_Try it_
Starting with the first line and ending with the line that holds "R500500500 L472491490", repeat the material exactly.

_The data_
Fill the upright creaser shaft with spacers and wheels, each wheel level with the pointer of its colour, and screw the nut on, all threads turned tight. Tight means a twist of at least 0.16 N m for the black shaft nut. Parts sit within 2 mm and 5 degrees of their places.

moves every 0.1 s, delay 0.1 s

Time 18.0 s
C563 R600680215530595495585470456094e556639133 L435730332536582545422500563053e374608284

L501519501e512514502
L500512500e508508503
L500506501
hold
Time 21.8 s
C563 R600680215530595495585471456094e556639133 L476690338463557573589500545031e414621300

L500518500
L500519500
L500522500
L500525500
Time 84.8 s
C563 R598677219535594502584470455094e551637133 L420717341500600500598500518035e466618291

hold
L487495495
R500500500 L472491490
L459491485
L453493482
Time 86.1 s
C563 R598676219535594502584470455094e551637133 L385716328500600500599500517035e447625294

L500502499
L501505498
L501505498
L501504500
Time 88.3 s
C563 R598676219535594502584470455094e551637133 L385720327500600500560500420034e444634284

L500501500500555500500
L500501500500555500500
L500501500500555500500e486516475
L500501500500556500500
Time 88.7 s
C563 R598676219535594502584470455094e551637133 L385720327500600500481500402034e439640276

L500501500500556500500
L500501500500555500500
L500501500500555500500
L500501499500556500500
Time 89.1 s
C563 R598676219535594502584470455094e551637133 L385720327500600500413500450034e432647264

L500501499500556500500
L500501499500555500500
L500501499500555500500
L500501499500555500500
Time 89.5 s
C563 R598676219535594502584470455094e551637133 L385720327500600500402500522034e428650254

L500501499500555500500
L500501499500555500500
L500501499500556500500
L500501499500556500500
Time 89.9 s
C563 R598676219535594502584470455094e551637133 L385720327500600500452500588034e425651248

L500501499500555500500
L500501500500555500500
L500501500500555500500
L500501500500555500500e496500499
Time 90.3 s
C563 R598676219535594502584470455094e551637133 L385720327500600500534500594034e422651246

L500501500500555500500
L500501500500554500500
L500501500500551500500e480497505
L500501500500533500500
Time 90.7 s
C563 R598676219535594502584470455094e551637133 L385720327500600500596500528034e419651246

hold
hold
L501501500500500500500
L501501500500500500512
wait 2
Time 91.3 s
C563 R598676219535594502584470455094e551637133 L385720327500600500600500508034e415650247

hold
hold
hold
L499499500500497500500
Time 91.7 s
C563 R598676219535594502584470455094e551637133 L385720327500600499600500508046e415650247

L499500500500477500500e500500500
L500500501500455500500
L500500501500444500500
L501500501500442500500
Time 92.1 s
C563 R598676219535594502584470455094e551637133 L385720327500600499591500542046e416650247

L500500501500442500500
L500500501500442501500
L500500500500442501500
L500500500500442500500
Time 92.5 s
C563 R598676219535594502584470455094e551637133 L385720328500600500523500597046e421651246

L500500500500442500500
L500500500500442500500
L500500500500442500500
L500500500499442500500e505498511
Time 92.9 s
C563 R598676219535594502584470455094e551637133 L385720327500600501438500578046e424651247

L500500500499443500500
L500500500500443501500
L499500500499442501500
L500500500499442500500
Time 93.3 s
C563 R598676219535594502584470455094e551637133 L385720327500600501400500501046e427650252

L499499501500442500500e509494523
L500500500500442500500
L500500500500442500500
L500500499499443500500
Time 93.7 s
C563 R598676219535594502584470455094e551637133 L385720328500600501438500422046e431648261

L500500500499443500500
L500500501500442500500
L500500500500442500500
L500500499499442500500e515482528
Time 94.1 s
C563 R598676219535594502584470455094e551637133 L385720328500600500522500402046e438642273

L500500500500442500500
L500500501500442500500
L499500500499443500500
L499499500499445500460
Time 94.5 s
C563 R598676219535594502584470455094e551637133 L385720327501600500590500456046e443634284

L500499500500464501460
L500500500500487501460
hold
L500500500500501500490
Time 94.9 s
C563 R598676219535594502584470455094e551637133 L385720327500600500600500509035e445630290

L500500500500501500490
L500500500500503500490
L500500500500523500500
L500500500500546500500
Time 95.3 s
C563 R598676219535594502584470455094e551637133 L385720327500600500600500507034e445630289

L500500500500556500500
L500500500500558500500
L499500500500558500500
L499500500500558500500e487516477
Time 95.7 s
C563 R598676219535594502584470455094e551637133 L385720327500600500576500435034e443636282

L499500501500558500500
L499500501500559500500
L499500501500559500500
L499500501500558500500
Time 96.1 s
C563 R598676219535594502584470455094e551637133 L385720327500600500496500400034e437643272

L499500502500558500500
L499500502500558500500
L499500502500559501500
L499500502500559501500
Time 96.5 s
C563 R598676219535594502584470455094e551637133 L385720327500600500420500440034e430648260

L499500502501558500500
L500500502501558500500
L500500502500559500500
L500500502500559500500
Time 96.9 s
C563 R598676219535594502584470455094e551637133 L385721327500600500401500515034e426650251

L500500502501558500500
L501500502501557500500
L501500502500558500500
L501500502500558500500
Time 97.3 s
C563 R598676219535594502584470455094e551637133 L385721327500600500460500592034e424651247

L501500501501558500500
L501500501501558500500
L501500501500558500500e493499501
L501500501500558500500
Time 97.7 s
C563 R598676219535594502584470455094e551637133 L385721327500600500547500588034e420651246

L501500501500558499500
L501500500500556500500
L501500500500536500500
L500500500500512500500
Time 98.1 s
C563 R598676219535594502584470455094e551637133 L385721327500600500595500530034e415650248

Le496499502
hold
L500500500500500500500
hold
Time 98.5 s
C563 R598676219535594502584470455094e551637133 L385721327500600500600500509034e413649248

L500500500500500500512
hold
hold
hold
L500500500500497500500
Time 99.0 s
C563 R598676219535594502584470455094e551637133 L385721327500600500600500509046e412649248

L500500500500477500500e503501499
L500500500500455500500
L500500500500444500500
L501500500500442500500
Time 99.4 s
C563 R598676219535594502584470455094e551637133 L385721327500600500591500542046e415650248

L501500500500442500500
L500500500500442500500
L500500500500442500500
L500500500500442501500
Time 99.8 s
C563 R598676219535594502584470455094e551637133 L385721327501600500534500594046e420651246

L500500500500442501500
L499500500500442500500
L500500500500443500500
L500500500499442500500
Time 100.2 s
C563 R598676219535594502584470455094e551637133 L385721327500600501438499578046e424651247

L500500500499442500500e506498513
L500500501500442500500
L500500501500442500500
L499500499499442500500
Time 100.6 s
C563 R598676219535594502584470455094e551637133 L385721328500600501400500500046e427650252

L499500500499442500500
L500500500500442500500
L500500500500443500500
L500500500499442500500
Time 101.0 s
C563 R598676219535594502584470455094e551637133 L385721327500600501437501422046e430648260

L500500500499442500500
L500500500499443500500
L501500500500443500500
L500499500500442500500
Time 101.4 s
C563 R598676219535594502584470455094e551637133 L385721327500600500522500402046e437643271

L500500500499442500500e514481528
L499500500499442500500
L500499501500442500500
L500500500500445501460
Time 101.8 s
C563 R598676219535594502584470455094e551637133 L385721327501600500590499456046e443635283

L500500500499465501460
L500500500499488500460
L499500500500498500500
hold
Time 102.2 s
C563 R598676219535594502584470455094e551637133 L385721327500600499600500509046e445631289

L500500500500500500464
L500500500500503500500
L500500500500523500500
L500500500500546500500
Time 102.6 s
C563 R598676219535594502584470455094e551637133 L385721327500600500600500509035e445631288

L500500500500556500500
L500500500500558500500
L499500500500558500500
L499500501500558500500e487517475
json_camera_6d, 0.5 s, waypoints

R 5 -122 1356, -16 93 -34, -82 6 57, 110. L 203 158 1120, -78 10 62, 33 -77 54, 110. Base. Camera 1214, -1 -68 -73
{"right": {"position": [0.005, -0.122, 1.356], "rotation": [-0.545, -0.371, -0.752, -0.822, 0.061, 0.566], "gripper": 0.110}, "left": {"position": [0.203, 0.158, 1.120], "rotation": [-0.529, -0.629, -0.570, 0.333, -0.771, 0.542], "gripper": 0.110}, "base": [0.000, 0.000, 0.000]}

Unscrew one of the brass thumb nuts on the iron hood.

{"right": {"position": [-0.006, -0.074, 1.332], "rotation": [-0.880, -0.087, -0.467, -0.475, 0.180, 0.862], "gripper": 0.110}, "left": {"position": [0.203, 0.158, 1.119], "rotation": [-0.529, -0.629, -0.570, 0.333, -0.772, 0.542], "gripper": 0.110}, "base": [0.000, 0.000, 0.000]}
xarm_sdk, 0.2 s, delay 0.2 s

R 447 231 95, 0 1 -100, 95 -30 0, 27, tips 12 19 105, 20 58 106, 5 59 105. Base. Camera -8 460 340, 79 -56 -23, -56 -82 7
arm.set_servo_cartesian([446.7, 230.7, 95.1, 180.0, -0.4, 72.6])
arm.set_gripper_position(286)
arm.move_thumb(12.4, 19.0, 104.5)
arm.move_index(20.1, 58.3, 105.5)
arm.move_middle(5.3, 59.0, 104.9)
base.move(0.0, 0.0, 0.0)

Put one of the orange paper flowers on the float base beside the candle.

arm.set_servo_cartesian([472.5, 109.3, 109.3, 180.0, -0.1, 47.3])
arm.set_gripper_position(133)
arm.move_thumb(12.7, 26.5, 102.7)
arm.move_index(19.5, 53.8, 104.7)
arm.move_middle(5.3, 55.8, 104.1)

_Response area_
Fill the upright creaser shaft with spacers and wheels, each wheel level with the pointer of its colour, and screw the nut on, all threads turned tight. Tight means a twist of at least 0.16 N m for the black shaft nut. Parts sit within 2 mm and 5 degrees of their places.

moves every 0.1 s, delay 0.1 s

Time 18.0 s
C563 R600680215530595495585470456094e556639133 L435730332536582545422500563053e374608284

L501519501e512514502
L500512500e508508503
L500506501
hold
Time 21.8 s
C563 R600680215530595495585471456094e556639133 L476690338463557573589500545031e414621300

L500518500
L500519500
L500522500
L500525500
Time 84.8 s
C563 R598677219535594502584470455094e551637133 L420717341500600500598500518035e466618291

hold
L487495495
R500500500 L472491490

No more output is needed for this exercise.